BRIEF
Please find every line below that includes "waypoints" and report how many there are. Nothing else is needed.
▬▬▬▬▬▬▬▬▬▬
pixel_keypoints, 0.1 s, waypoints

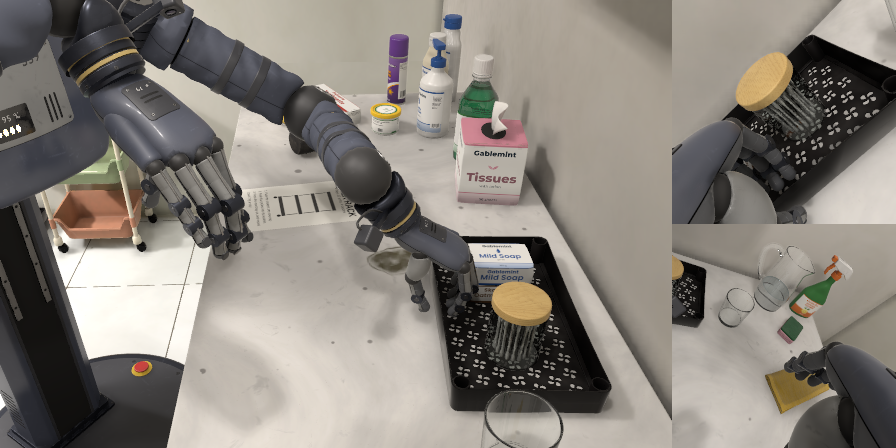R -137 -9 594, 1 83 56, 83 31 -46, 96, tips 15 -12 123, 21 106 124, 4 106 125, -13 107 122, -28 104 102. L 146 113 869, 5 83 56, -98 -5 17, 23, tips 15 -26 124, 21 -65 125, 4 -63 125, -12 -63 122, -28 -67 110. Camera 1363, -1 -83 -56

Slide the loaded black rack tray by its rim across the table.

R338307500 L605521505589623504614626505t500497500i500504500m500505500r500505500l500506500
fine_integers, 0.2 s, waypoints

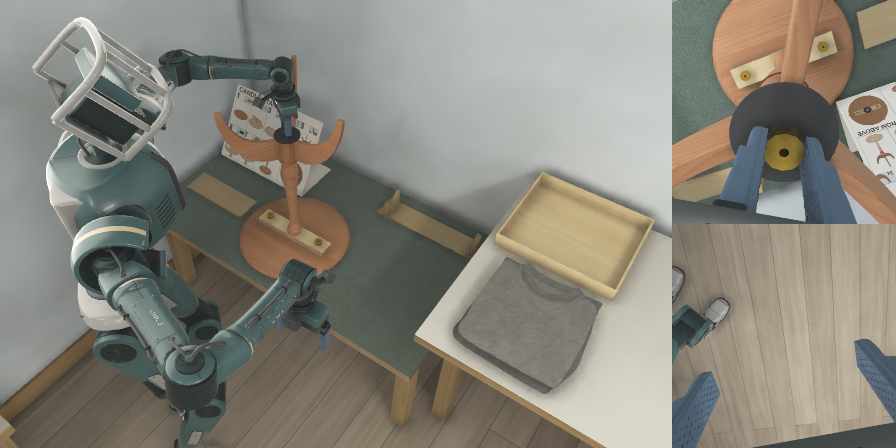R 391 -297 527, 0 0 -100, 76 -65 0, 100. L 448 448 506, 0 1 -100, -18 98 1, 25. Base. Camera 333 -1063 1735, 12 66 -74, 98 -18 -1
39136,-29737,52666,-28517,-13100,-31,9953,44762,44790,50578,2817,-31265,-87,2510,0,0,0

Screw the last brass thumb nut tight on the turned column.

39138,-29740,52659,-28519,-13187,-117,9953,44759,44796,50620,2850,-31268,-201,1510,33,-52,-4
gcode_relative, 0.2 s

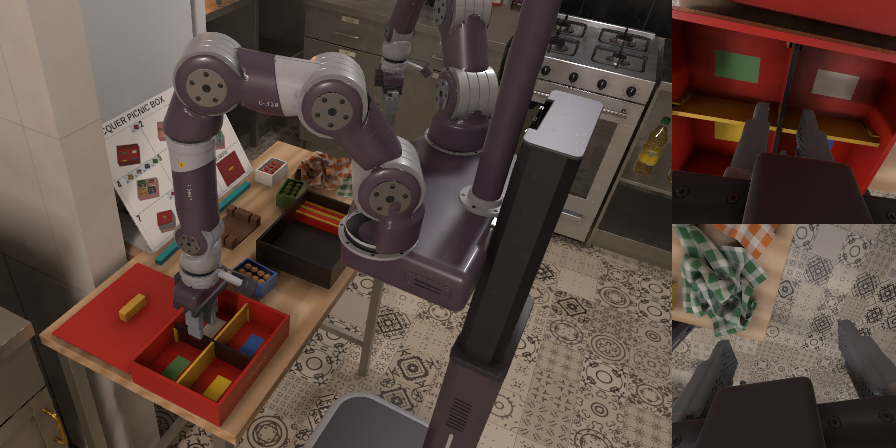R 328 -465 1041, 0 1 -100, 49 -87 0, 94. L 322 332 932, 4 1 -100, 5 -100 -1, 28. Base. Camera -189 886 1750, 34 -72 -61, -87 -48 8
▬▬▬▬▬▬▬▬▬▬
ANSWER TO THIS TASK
2